Last weekend was quite busy. Despite my hectic schedule, I took the time to purchase several plants and start my garden. I have six tomato plants, six basil plants, one cucumber, and one sweet orange pepper. I also planted a package of dill seeds outside and started some onion seeds in the house. Better late than never. It feels so good to have plants in the dirt.
I need to make a bigger garden spot to accommodate the onions once they sprout and the rest of the fruits and vegetables I hope to plant in the next couple of weeks. I use raised beds due to my back issues, so it’s a bit more work than tilling up a portion of the backyard.
These photos were taken before I removed the tags from my stakes. I was anxious to get the plants in the ground.
I suffered an infestation of tomato hornworms last year, so I did some research into what repels them before I began my sowing. I’m hesitant to use an insecticide because I don’t want to harm any honeybees. They are an important part of our environment.

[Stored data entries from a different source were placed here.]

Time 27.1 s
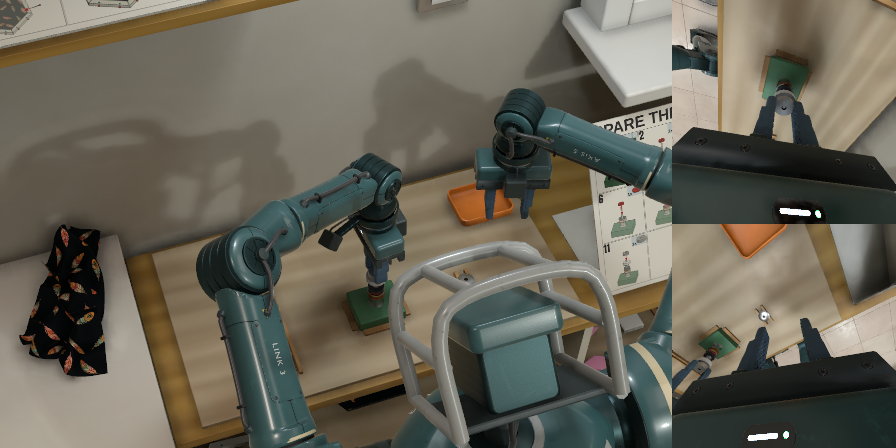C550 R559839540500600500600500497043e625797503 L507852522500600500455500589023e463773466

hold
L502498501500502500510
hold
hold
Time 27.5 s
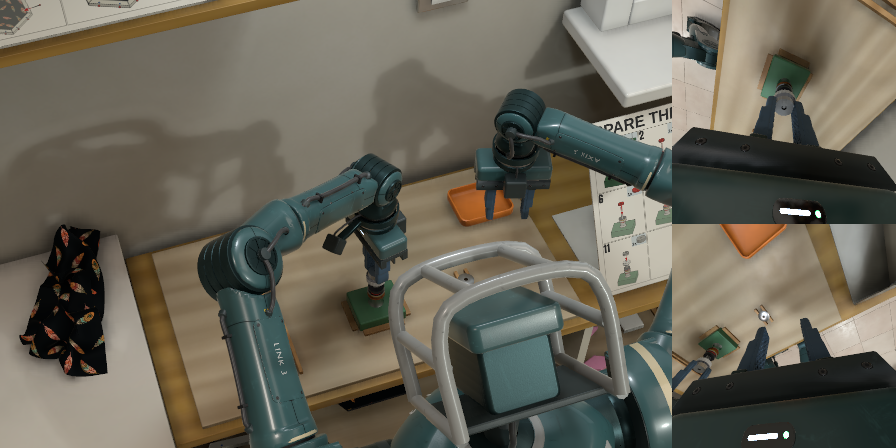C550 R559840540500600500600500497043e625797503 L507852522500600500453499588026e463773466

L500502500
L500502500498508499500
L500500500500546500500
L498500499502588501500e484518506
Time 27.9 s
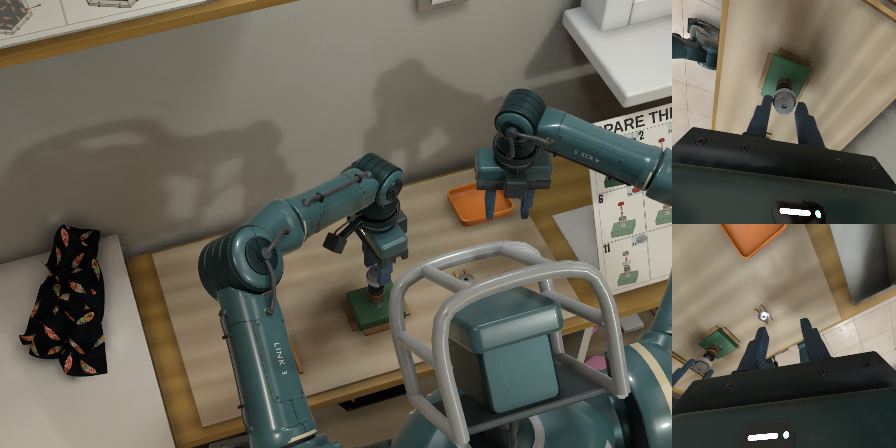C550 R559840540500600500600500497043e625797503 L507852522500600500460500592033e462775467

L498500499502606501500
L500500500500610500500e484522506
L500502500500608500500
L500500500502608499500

I searched online and talked to a couple of old-time gardeners. I learned that basil and dill repel hornworms. One gardener recommended I also plant marigolds and onions. I’d planned to plant onions anyway, but I’ve never had good luck with marigolds. So, I opted to add basil and dill.
I will be purchasing more plants soon. I still need to plant some green beans and maybe some watermelon and zucchini. I want a large garden this year. With the ever-escalating prices of groceries, I want to grow as much of my own food as possible. I think it will prove worth my time and investment if I can keep the pests from eating my produce.
One of my cherry trees didn’t make it through the winter. As a result, the other cherry tree isn’t producing anything this year because it has nothing with which to pollinate. Thankfully, my blackberry bush is in full bloom, so I should have yummy berries this summer. I will happily accept anything nature wants to provide. I may even fight the deer for my pears this year.
The future is uncertain, and I don’t want to be caught in a bad spot. If I grow my own food, I know where it’s been and won’t be at the mercy of supply chains or a fluctuating market. Besides, there’s nothing like the satisfaction of canning something I grew myself.
My grandparents lived through the Great Depression and several wars. They were no strangers to food shortages and rations. The lessons they taught my parents about being self-sufficient and frugal were passed on to me. I appreciate their wisdom and carry on their determined spirit.
You don’t have to grow your own food, but I highly recommend you stock up some food and supplies. The world is a crazy place.